Long before he was a loser, the Prodigal son was a user. He played cruelly on his father’s affection to bend the rules, to jump the line, to claim a portion of the family fortune and then to promptly blow it on a binge. He starts out in a righteous home and ends up in a pig sty, by way of the flesh pots. Good riddance to bad rubbish. Serves him right. At least that’s the lesson we would expect from a classic morality tale. That’s the way Aesop would have told the story. But not Jesus.

Because whether he was using or losing, only one thing about the Prodigal remained constant. He was The Beloved. He was born and raised in love. He abused it and strayed from it. He squandered it and returned broken and sorrowful; begging at best for some miserable scrap of mercy. But that’s not what he found. He walked right back into unbounded love… not a grudging acceptance or a negotiated pardon, not even tough love with lots of strings attached.

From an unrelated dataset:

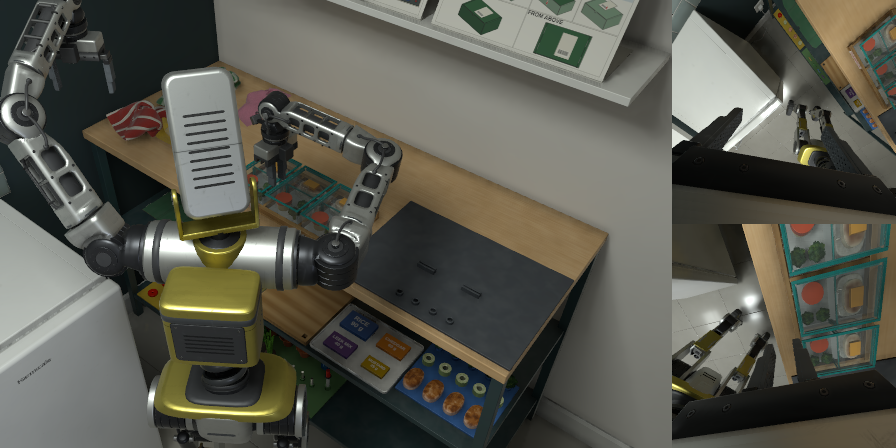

His father ran wildly to meet him, to embrace him, to rejoice in him, to love him.

In these few familiar lines in Luke, Jesus explains the nature of God and our relationship to him. God is the wellspring of love. And we are his beloved. He loves each one of us in our falls and our resurrections. He loves us in the brothel or in the pig sty. He rejoices when we turn to him whether in exaltation or in desperation. How many times have we acted out this story in our own lives… if not on this dramatic a scale, then repeatedly in squalid microcosm? How many times in so many petty ways have we turned from God only to come slinking back broken and discouraged? In the tale of the Prodigal, Jesus guarantees us what we can expect from our Father and his: Unconditional love and boundless joy.

In telling the story of the first-born faithful son, Jesus reveals his intimate understanding of human nature. To all appearances, the Prodigal Son and the faithful son are two distinct individuals. But real life is often more complicated than that. At different times in our lives we can find ourselves cast in either role. And how seamlessly we can flip from asking forgiveness for ourselves to denying forgiveness for others. So there is a double lesson from this parable. We are not only loved, but we are meant to love. We are not only forgiven, we are meant to forgive. That is what it means to be The Beloved.